Laurent Alexandre, qui est le pape du transhumanisme en France, prétend que l'on pourra redonner la vue à des aveugles, voire augmenter leur acuité visuelle au-delà de l'acuité normale. Voilà un cas où la médecine interviendrait sur des individus, en leur donnant des qualités que n'ont pas les individus normaux. Se poserait alors la question de savoir s'il est légitime d'augmenter l'acuité visuelle de gens qui ont une vue tout à fait normale, parce qu'ils le demandent. Puisqu'on le ferait pour les aveugles, pourquoi pas pour eux ? Cette question se posera dans bien d'autres domaines que celui de la vue.
C'est pourquoi, en effet, il faut complètement revoir le modèle actuel de la bioéthique. Je ne crois pas qu'elle puisse, dans sa forme actuelle, répondre à tout cela : aussi bien courir au devant des propositions techno-scientifiques que répondre à la demande démocratique des populations. Les conventions de citoyens me paraissent vraiment l'outil idéal, au lieu de ces machines très lourdes que sont les États généraux de la bioéthique et leurs conférences de citoyens. Il serait bien plus simple d'organiser des conventions de citoyens, procédures dans lesquelles les individus n'ont pas d'intérêt particulier et sont complètement informés. L'expérience mondiale le prouve dans un tas de domaines, malgré des carences procédurales que nous avons voulu compenser à la Fondation Sciences Citoyennes, en inventant les conventions de citoyens, dont je vous parlais tout à l'heure : celles-ci sont des conférences de citoyens rationalisées, selon des règles et un protocole qui n'existent pas actuellement. De telles procédures permettraient d'y voir clair.
Vous me direz qu'il y a toujours un risque : si quinze ou vingt personnes tirées au sort nous disent d'autoriser l'insémination post mortem, qu'est-ce que cela vaut par rapport à l'ensemble de la population ? Mais ce n'est pas tant l'effectif qui compte que les conditions dans lesquelles se forge l'avis des citoyens. Or elles sont vraiment différentes de celles qui existent actuellement, aussi bien dans les référendums et les sondages qu'à l'intérieur du débat public, où beaucoup de gens vont pour exprimer un point de vue qui leur est personnel et dont ils peuvent être bénéficiaires.

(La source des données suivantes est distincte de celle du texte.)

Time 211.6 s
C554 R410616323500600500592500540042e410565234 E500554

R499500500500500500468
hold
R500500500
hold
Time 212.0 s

Au-delà de la bioéthique et des techno-sciences, j'imagine, d'un point de vue politique, que dans la démocratie à venir, on aura recours fréquemment à des conférences ou à des conventions de citoyens multiples sur le même sujet, simultanément, avec des experts variés. Il y aurait un comité de pilotage différent pour chacune de ces conventions, des citoyens différents et des experts différents. Elles se tiendraient simultanément pour qu'aucune n'influence le résultat des autres.

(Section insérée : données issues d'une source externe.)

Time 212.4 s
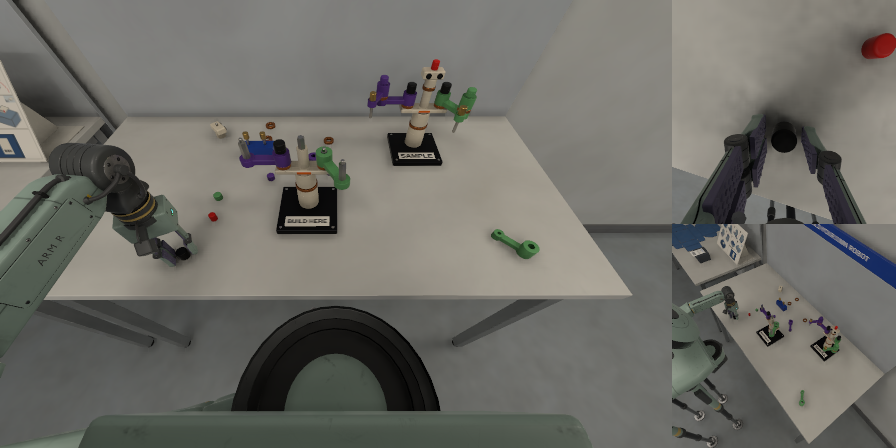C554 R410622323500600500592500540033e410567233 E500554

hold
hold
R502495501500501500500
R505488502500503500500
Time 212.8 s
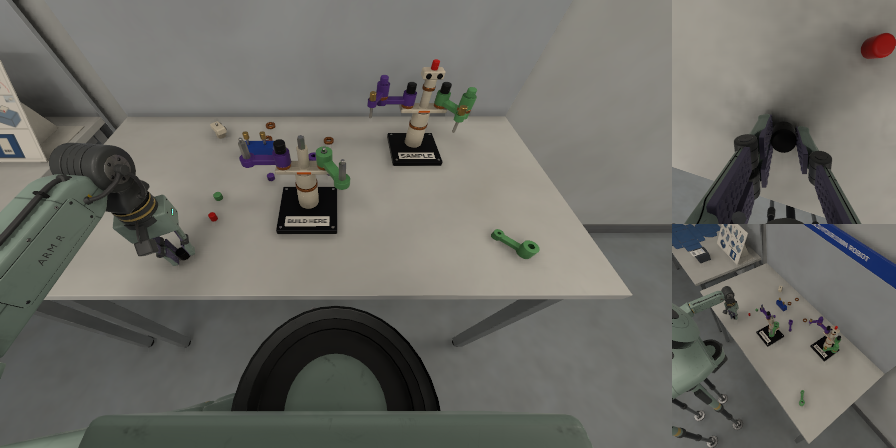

Une fois venu le moment de rédiger les avis, il conviendrait de considérer comme bon ce qui serait commun à toutes les résolutions des citoyens. Il y aura sûrement des points sur lesquels ils auront des divergences ; mais quand ils auront répondu exactement la même chose aux questions posées, pour moi, cela aurait quasiment force de loi. Évidemment, il faudra passer par le Parlement. Les parlementaires seraient obligés de justifier toute opposition à ce type de résolution complètement démocratique et de prendre devant l'avenir une responsabilité qu'actuellement ils ne prennent pas vraiment, parce qu'ils reçoivent des informations qui ne sont pas forcément exactes ou complètes.